Так существовать Кидзу не мог. В нем всегда била ключом энергия. Не случайно и в университете он слыл одним из самых активных участников левого студенческого движения. И сейчас, работая в «Токио ниппо», он сломя голову носился взад и вперед по городу и успел уже зарекомендовать себя весьма способным репортером. Он окунулся в новый для него мир, в котором царила неприкрытая продажность и на каждом шагу подстерегали соблазны. И чем больше он барахтался в этой трясине, тем сильнее она его засасывала. Деньги! Ему хотелось иметь деньги, много денег, и постепенно он переставал задумываться над тем, какими путями они достаются. Лишь бы иметь деньги! Быть может, в этой жажде богатства, внезапно проснувшейся в нем, сказалось его прошлое. Он вырос в страшной бедности и еще в раннем детстве слишком хорошо усвоил, что значат деньги. У него самого никогда не было за душой ломаного гроша, зато у других кошельки были всегда туго набиты. Он голодал, ходил разутый и раздетый, а толстосумы утопали в роскоши. И сколько бы они ни тратили, бумажники их не тощали, а, наоборот, все больше пухли. Они были неиссякаемы, как рог изобилия, как волшебные кошельки в сказках. Кидзу, живой и пытливый мальчик, не мог относиться к такому неравенству покорно и безразлично, как многие его сверстники. Он возмущался, он негодовал, чувствуя во всем этом какой-то чудовищный обман и несправедливость. Позднее механика приобретения богатства - и выжимания денег в буржуазном обществе перестала быть для него тайной. Но теперь он об этом не думал. Он не хотел больше думать о том, как и откуда берутся деньги. Он хотел одного — иметь их и буквально терял голову. Женщины и вино, которые стали теперь доступны Кидзу, уже не удовлетворяли его. Его влекли более сильные ощущения, и в голове его все чаще мелькали честолюбивые и рискованные планы.
Когда поздно ночью Кидзу ехал за город, возвращаясь домой, и, несколько протрезвившись на свежем воздухе, размышлял в одиночестве, его не раз охватывала смутная тревога. Ему начинало казаться, что он ощущает какой-то гнилостный запах, запах, исходящий от него самого. Тот тлетворный запах, который распространяет вокруг себя больной, лежащий на смертном одре. И самое неприятное, что запах этот, кажется, начинала улавливать своим острым чутьем и Сэцу... «Вот и моя жена захотела иметь ребенка как раз в тот момент, когда любовь ее пошла на убыль»,— вертелось у Кидзу на языке, но сказать это вслух он не решился.
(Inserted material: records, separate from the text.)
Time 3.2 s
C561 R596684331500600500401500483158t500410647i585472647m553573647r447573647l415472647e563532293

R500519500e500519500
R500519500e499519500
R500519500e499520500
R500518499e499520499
Вытащив руки из-под головы и взъерошив надо лбом свои черные волосы, он стал рассказывать Канно о своих служебных делах. Если все сложится благополучно, в ближайшее время он, по-видимому, совершит поездку в Маньчжурию. Он привлек к себе внимание своими способностями. И в редакции газеты его теперь перевели в отдел политической информации. Сегодняшний его приезд в Каруидзава был связан с посещением отдыхавшего здесь на даче высокопоставленного государственного чиновника, которому он успел уже нанести визит до прихода к Канно.
— Пока это еще не окончательно решено. Но побывать в Маньчжурии мне бы очень хотелось, это со всех точек зрения поучительно. Во всяком случае согласие свое на поездку я уже дал,— рассказывал Кидзу.
— Итак, тебе предстоит побывать у порога Марса?
— О! Ты вспомнил о Марсе?
Марс! Это слово служило паролем единомышленников в университете. Так они в целях конспирации называли некую новую планету, которая излучала еще не виданный доселе свет. Они испытывали на себе ее огромную притягательную силу, но она оставалась недосягаемой для них *.
Друзья переглянулись с видом заговорщиков, как переглядывались они в былые времена, и обменялись улыбкой, смысл которой был понятен лишь тем, кто знал этот пароль.
Имеется в виду Советский Союз.
— На Марс я, разумеется, сразу не попаду, но по -Китаю, надеюсь, поколесить удастся.
— Надо полагать, что проблема Северного Китая будет решена не в один день, там работы всем хватит надолго, в том числе и корреспондентам твоей газеты,— усмехаясь, заметил Канно.
— О да! Мне остается лишь присоединить свои молитвы к молитвам армии, которая печется о том, чтобы события все больше усложнялись и запутывались,— громко рассмеялся Кидзу.